A simple, Pillow-friendly, Python wrapper around tesseract-ocr API using Cython

Project description

=========
tesserocr
=========

A simple, |Pillow|_-friendly,
wrapper around the ``tesseract-ocr`` API for Optical Character Recognition
(OCR).

.. image:: https://travis-ci.org/sirfz/tesserocr.svg?branch=master
:target: https://travis-ci.org/sirfz/tesserocr
:alt: TravisCI build status

.. image:: https://img.shields.io/pypi/v/tesserocr.svg?maxAge=2592000
:target: https://pypi.python.org/pypi/tesserocr
:alt: Latest version on PyPi

.. image:: https://img.shields.io/pypi/pyversions/tesserocr.svg?maxAge=2592000
:alt: Supported python versions

**tesserocr** integrates directly with Tesseract's C++ API using Cython
which allows for a simple Pythonic and easy-to-read source code. It
enables real concurrent execution when used with Python's ``threading``
module by releasing the GIL while processing an image in tesseract.

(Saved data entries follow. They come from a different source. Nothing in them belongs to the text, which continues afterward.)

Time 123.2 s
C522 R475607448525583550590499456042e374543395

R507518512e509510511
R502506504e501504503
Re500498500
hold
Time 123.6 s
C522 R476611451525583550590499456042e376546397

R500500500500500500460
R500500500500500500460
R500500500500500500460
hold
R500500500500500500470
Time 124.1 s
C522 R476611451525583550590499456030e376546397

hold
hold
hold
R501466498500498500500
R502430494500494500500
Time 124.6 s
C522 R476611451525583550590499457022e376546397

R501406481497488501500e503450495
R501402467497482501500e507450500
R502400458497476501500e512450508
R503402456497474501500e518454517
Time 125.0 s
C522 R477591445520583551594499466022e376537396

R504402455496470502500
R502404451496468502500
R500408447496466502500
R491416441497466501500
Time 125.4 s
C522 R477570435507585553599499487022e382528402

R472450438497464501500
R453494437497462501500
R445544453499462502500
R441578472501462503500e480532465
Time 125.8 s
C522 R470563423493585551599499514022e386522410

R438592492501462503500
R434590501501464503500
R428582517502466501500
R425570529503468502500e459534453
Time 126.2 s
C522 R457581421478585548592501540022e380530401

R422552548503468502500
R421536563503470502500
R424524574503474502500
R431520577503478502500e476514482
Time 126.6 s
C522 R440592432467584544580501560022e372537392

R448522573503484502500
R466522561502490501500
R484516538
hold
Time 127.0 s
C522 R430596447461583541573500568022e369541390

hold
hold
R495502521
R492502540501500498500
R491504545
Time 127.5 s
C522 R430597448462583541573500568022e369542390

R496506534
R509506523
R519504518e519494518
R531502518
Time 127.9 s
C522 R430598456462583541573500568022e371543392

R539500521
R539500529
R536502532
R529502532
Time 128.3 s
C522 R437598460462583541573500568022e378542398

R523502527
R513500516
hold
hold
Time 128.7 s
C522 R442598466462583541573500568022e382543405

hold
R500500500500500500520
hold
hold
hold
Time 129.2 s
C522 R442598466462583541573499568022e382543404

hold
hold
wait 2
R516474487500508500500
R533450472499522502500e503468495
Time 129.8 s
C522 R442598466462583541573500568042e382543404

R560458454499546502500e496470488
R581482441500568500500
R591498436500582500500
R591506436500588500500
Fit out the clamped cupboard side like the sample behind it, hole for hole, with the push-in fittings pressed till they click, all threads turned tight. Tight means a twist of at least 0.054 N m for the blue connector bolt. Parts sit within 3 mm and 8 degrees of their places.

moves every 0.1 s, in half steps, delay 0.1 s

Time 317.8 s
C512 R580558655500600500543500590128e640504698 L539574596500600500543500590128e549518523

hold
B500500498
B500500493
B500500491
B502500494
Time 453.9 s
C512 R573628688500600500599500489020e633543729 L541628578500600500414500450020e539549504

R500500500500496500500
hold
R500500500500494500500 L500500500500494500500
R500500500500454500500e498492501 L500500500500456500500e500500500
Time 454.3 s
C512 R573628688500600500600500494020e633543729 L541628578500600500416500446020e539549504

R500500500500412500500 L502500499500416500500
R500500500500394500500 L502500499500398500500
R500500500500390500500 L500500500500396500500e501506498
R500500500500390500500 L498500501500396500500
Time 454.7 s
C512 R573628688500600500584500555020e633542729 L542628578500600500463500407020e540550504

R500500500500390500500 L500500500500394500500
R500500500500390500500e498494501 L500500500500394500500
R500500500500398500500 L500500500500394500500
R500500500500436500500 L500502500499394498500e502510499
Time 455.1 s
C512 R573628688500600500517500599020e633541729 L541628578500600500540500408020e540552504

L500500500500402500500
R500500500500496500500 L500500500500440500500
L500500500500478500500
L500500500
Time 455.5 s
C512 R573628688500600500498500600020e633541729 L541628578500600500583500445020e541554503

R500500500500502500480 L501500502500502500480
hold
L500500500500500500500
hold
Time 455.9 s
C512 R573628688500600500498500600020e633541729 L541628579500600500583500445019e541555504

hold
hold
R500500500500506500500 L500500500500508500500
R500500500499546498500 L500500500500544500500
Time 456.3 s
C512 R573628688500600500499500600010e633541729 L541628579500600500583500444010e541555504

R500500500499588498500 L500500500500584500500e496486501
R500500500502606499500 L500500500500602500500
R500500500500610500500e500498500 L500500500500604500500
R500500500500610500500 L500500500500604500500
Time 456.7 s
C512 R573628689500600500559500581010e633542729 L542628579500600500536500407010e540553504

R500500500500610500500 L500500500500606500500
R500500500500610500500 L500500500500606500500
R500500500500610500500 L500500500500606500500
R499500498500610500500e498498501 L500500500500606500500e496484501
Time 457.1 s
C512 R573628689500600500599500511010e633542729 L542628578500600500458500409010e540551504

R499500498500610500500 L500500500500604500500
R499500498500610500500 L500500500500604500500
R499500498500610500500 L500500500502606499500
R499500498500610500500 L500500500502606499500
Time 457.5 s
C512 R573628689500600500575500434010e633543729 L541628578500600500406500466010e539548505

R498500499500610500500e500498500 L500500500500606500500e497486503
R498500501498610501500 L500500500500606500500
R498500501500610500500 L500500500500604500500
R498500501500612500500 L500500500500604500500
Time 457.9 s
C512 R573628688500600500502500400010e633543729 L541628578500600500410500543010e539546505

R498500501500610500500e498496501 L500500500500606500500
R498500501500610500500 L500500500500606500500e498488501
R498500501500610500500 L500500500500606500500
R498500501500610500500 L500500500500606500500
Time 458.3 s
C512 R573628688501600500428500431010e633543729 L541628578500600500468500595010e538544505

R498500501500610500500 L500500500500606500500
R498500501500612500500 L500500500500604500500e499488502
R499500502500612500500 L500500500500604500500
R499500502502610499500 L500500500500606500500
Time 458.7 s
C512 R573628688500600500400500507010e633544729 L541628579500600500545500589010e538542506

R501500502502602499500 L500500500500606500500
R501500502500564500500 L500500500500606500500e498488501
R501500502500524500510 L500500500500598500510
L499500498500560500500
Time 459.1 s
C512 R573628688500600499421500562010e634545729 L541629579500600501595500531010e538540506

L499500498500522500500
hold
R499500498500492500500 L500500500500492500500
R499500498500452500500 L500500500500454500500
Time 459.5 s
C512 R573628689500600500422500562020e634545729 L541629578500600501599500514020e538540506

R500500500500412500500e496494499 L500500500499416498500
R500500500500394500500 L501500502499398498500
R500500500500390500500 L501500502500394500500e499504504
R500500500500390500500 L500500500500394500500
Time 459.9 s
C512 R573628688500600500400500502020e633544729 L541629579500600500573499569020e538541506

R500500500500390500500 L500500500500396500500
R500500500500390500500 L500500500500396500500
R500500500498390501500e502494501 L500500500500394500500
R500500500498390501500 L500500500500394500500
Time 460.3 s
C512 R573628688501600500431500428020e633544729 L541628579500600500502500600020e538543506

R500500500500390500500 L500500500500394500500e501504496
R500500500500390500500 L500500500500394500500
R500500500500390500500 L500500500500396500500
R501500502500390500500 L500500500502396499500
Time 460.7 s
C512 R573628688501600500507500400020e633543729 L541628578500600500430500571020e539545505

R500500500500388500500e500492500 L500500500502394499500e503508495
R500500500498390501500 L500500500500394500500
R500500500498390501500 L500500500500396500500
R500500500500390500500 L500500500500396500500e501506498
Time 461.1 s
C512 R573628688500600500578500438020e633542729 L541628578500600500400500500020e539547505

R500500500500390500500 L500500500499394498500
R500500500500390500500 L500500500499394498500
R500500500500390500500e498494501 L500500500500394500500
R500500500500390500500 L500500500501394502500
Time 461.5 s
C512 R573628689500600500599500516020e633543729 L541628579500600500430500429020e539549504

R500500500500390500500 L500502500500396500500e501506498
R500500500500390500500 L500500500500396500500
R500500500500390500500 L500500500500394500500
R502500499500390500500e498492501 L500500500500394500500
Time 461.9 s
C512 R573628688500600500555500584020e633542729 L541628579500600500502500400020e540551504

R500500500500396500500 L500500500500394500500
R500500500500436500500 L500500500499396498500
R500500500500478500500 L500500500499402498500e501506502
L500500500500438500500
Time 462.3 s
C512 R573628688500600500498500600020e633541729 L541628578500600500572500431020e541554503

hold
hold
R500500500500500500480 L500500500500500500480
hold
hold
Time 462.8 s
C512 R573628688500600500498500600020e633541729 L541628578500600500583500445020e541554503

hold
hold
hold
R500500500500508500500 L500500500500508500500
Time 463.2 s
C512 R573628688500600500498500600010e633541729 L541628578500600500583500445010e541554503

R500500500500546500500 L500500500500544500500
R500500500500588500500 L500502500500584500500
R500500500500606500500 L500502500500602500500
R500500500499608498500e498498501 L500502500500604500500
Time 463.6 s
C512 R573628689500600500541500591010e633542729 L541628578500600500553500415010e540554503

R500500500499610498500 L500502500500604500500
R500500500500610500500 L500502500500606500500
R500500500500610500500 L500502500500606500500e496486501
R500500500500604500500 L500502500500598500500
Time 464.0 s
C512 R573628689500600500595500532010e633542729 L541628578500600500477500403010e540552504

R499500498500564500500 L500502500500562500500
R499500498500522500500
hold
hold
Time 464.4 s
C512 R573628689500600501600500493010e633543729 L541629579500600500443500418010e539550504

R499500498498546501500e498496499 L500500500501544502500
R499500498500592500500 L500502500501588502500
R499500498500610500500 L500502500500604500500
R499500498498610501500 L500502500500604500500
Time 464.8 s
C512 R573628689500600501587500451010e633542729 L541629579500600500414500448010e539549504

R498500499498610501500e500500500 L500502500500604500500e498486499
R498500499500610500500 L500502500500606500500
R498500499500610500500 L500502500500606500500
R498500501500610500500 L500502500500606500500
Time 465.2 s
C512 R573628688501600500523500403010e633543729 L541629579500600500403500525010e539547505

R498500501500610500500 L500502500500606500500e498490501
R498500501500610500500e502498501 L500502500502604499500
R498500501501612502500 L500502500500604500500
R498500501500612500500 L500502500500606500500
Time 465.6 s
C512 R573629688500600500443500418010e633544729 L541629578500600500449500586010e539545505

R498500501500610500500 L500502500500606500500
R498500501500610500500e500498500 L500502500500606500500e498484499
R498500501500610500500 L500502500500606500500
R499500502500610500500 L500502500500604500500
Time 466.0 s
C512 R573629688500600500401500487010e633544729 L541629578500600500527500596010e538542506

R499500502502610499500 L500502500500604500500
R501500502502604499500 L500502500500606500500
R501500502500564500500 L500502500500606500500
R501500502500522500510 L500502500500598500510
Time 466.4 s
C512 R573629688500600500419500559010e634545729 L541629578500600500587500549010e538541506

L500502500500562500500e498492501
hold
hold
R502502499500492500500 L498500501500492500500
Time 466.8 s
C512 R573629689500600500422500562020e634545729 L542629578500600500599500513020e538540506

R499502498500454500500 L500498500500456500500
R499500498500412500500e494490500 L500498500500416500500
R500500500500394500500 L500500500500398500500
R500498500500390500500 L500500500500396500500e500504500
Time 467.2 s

**tesserocr** is designed to be |Pillow|_-friendly but can also be used
with image files instead.

.. |Pillow| replace:: ``Pillow``
.. _Pillow: http://python-pillow.github.io/

Requirements
============

Requires libtesseract (>=3.04) and libleptonica (>=1.71).

On Debian/Ubuntu:

::

$ apt-get install tesseract-ocr libtesseract-dev libleptonica-dev

You may need to `manually compile tesseract`_ for a more recent version. Note that you may need
to update your ``LD_LIBRARY_PATH`` environment variable to point to the right library versions in
case you have multiple tesseract/leptonica installations.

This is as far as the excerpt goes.